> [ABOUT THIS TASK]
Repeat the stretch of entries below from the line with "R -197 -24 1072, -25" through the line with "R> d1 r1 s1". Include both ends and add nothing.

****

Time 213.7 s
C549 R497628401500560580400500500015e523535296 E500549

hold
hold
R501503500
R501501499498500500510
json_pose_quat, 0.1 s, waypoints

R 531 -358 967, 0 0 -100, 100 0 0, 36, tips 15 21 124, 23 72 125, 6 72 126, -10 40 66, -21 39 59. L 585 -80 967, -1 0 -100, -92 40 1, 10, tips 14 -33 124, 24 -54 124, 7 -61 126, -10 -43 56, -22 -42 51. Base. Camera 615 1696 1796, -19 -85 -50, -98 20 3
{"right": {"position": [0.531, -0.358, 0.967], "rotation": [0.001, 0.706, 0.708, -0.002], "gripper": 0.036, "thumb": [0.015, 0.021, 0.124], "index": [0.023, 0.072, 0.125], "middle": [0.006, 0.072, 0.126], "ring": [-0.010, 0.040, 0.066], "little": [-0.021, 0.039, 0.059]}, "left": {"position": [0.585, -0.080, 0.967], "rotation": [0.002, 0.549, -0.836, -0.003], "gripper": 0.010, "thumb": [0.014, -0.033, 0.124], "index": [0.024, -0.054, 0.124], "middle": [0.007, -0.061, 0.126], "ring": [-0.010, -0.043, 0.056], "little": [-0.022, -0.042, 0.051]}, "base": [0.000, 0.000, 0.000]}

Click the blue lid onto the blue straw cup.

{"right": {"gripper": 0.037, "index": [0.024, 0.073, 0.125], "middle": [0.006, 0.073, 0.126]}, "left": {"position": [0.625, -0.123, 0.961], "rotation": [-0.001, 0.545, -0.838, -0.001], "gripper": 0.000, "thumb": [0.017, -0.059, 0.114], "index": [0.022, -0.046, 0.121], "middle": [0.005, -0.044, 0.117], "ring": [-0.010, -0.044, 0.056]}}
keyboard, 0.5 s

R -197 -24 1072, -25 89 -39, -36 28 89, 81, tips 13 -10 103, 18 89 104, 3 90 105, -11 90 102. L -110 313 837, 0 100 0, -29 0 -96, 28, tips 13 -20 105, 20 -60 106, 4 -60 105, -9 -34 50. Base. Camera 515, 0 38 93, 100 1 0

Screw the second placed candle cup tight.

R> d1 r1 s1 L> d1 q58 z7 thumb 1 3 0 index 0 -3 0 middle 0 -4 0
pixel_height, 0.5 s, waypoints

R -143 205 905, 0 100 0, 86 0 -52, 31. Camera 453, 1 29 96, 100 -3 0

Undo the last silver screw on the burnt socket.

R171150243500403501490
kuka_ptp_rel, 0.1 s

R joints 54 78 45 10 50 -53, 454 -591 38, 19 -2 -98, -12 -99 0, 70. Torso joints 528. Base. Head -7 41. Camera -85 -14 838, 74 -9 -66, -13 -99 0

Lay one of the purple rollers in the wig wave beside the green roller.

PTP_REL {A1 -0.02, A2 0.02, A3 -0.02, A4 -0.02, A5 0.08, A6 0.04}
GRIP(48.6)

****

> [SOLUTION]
R -197 -24 1072, -25 89 -39, -36 28 89, 81, tips 13 -10 103, 18 89 104, 3 90 105, -11 90 102. L -110 313 837, 0 100 0, -29 0 -96, 28, tips 13 -20 105, 20 -60 106, 4 -60 105, -9 -34 50. Base. Camera 515, 0 38 93, 100 1 0

Screw the second placed candle cup tight.

R> d1 r1 s1 L> d1 q58 z7 thumb 1 3 0 index 0 -3 0 middle 0 -4 0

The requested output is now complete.